Apple has released its hitherto mysterious App Store approval guidelines to developers, as well relaxing its attitude to third party formats.
Despite fears that a cull might be looming, Apple will now allow games and applications created and exported with tools such as Unity and Adobe AIR. As long as the resultant Apps do not download any further code, they should in theory make it past the approval process.
While this means that developers may now use Adobe applications to export to iPhone from Flash, direct use of Flash itself on iPhone remains disallowed. It is nonetheless a significant step forward from Apple's previous, and very public, antipathy towards the format.
In similarly unexpected move from the iPhone creator, Apple has attempted to clearly spell out its thinking on the App Store approval process as a list of updated and tightened developer guidelines (available in full as a PDF here).

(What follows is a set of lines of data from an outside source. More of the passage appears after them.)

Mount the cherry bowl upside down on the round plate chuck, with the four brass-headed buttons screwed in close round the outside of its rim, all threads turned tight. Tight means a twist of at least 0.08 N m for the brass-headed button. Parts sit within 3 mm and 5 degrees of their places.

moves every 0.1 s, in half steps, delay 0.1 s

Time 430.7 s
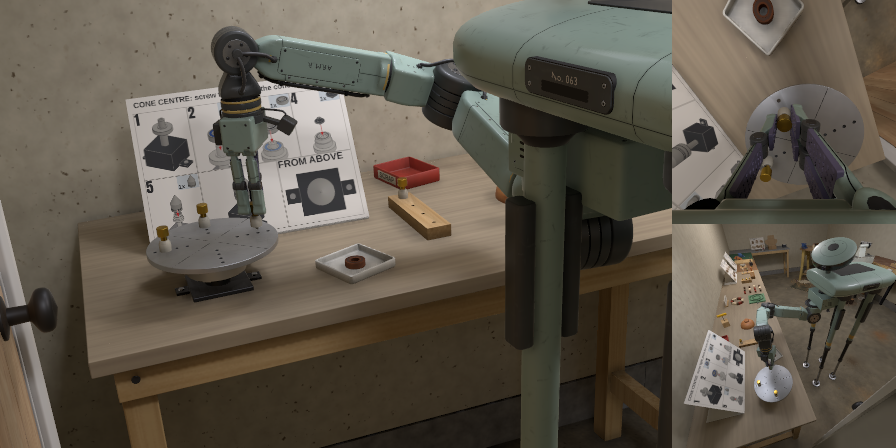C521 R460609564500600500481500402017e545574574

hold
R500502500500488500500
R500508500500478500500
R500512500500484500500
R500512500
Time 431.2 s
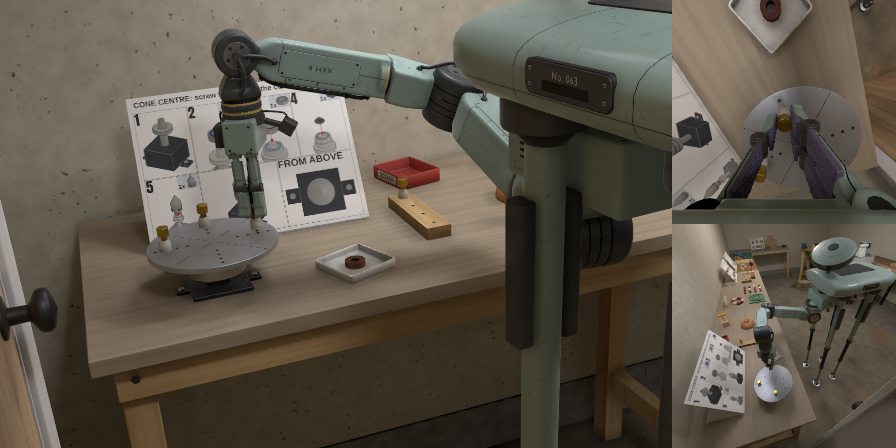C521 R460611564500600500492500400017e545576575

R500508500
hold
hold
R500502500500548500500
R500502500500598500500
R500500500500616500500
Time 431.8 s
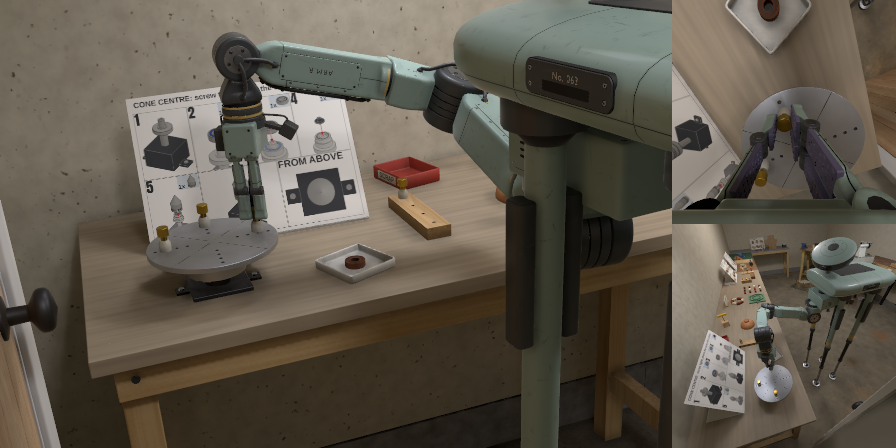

"Excessively objectionable or crude content" is out, as is any attempt to harvest information about users from their new Game Center IDs.
Apps must also be politically sensitive. "Enemies within the context of a game cannot solely target a specific race, culture, a real government or corporation, or any other real entity," reads the document.
Despite yesterday's release of GTA: China Town Wars HD, the depiction of realistic weapons in a context that encourages crime will also cause scowls amongst Apple's approval staff.
Perhaps most interestingly, the document suggests a clampdown on throwaway and duplicate titles. "We have over 250,000 apps in the App Store. We don't need any more Fart apps. If your app doesn't do something useful or provide some form of lasting entertainment, it may not be accepted."
The guide also discourages the use of the App Store as a training ground for new developers, which may limit the potential for breakout and viral hits.
"If your App looks like it was cobbled together in a few days, or you're trying to get your first practice App into the store to impress your friends, please brace yourself for rejection. We have lots of serious developers who don't want their quality Apps to be surrounded by amateur hour."
Apps labelled beta, demo and trial will be rejected, as will those with evident crash bugs or that do not offer the functionality suggested by the title.
Apple does offer a right of appeal for Apps that are deemed to contravene these tightened rules.